Handle Uuid FullLoader with yaml de/serializer#310
Conversation
|
@unkcpz , thanks for ping me. I will check the usage of the unsafe loader in WorkGraph. |
|
Hi @unkcpz , is this PR ready for review? |
|
Yes, it is ready. It would be nice if you can review it @superstar54 |
|
Could you clarify why |
The uuid fix is for the loader of message brokers, where the message it self is se/de over the wire. The default loader in plumpy is the safe one. While the |
thanks! One thing is not clear to me: if the default loader in the plugin is the safe one, why is there no error before this PR. The safe loader will raise an error if the uuid is not serializable. |
| message_exchange=message_exchange, | ||
| task_exchange=task_exchange, | ||
| task_queue=task_queue, | ||
| decoder=functools.partial(yaml.load, Loader=yaml.Loader), |
There was a problem hiding this comment.
thanks! One thing is not clear to me: if the default loader in the plugin is the safe one, why is there no error before this PR. The safe loader will raise an error if the uuid is not serializable.
@superstar54 This line matters.

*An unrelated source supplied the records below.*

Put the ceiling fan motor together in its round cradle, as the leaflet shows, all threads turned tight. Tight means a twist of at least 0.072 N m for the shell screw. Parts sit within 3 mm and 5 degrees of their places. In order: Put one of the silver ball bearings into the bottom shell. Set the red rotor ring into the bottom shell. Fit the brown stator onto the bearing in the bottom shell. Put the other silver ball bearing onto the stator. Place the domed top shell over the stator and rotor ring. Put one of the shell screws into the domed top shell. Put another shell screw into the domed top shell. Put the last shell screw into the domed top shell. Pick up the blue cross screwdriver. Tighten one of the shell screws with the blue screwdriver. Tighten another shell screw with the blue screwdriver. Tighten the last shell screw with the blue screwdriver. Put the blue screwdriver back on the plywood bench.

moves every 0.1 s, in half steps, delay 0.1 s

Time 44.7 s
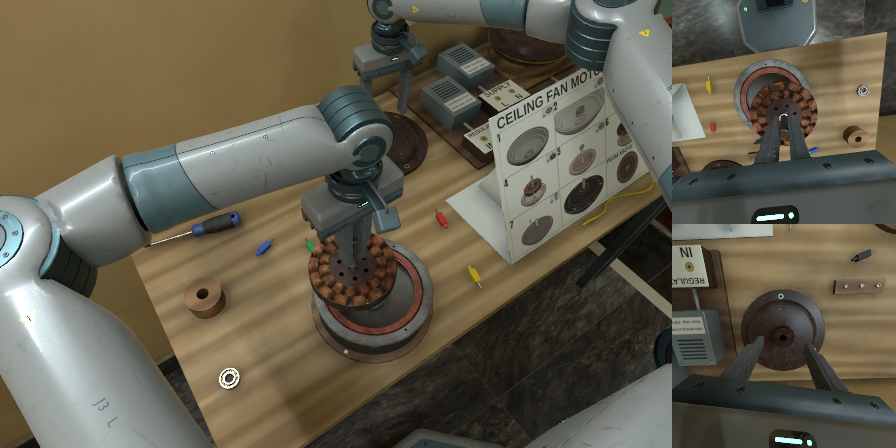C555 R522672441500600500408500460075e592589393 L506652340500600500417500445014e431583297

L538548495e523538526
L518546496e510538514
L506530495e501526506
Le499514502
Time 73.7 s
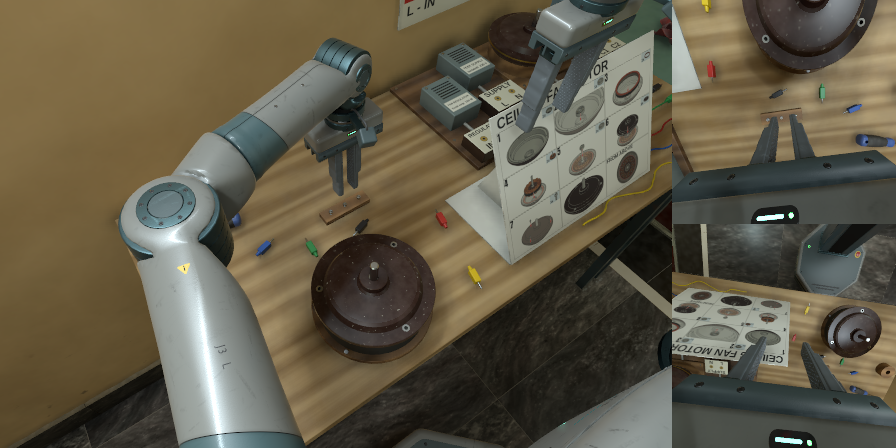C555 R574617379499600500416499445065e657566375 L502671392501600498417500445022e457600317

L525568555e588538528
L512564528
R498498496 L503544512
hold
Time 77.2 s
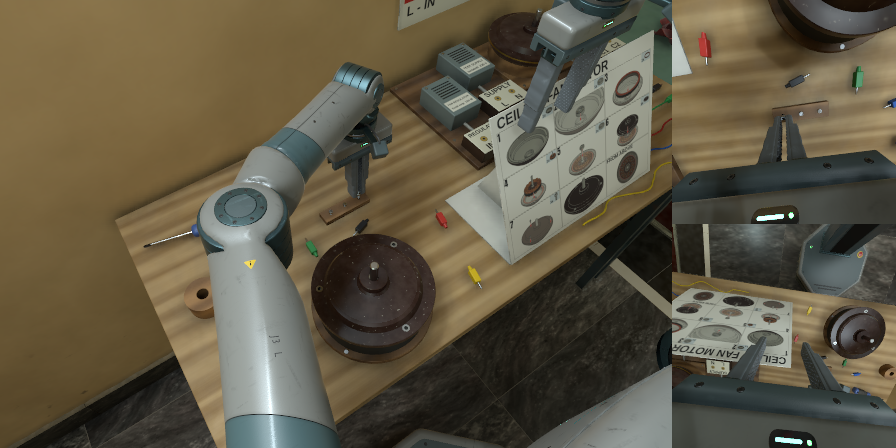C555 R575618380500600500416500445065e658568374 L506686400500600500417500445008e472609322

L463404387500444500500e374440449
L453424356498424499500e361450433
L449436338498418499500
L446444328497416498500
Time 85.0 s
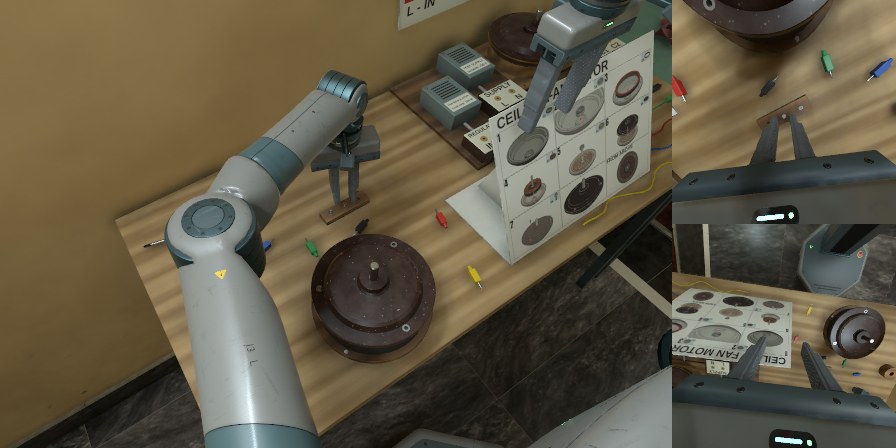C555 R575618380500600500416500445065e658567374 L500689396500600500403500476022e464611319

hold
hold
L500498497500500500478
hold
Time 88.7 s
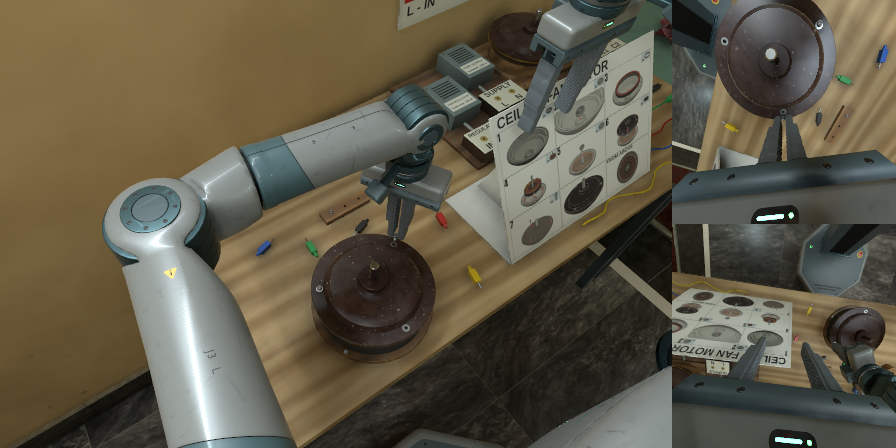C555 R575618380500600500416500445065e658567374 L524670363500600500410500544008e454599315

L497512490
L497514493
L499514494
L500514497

If I didn't add the uuid_representer and uuid_constructor, after remove this unsafeloader decoder. The test hang because it can not deserialize the message.
There was a problem hiding this comment.
@superstar54 I guess your previous comment was gonna to reply this one?
I updated, by passing explicitly the decoder and encoder. Here actually it is a test, not the real code path used.
There was a problem hiding this comment.
It's still not clear to me. I am guessing you are adding the uuid_representer and uuid_constructor for safe load. But where is the test for them?
There was a problem hiding this comment.
uuid_representer and uuid_constructor
If I didn't add these and I remove the decoder line in loop_communicator, the test will fail (hang actually, because RMQ never get the correct message).
There was a problem hiding this comment.
Since you are adding a constructor, and your goal is to have the safe load, as suggested in my comment, it would be good to use yaml.SafeLoader instead of yaml.FullLoader, unless there is still another message type that also needs a constructor.
If there is another message type, you can add a constructor for it, as you already did for the uuid. It would be good if you could make a list of the possible message types.
If you think yaml.FullLoader is already safe enough, I am also fine.
There was a problem hiding this comment.
If you think yaml.FullLoader is already safe enough, I am also fine.
The scope if this PR is to revert the original unnecessary change and using the default loader of kiwipy.
The plan for the message passing part is to use msgpack to replace. So for this one I'll not changing the test above.
superstar54
left a comment
There was a problem hiding this comment.
Thanks for the clarification! I would suggest explicitly using the yaml.SafeLoader, to show it is safe, as well as easy to understand which representers and constructors are used.
Code similar to
class PlumpySaveLoader(yaml.SafeLoader):
""""""
PlumpySaveLoader.add_representer(uuid.UUID, uuid_representer)
PlumpySaveLoader.add_constructor('!uuid', uuid_constructor)
decoder=functools.partial(yaml.load, Loader=PlumpySaveLoader),
In #221, the yaml loaders are changed to UnsafeLoader to solve the problem after new (at that time it is new, it has been three years now) PyYAML, by default it won't de/se customize type.
The changes in #221 touched two things, one was the deserializer for bundle type which the change is needed, as detail discussion in aiidateam/aiida-core#3709 where issue was originally manifested.
But the change of using
UnsafeLoaderalso made for the kiwipy message decoder, which is not necessary. The reason that thermq.test_communications:test_launch_nowaittest was hanging is that the response ack message from channel is a PID which has typeuuid.UUID. It is not a basic type that covered by yaml decoder.The more fine tuning change I think should be just adding the UUID representer and constructor explicitly.
Here I also explicitly use
UnsafeLoaderinstead ofLoaderwhich are the same, but Loader is for backward compatibility andUnsafeLoaderis the new API and give the information that it is unsafe operation.@superstar54 @giovannipizzi, for the workgraph the
unsafe_deserializeris what wrapped for the similar purpose I guess. So I'll let you think about whether you can do the same thing by adding all customize types into the range for the yaml deserializer to avoidunsafekeyword. I think for an API exposed to end user, it should never "unsafe" in terms of data/computer security, but the "unsafe" is left for developers to find out where in the source code that cause memory issue or potential security issue.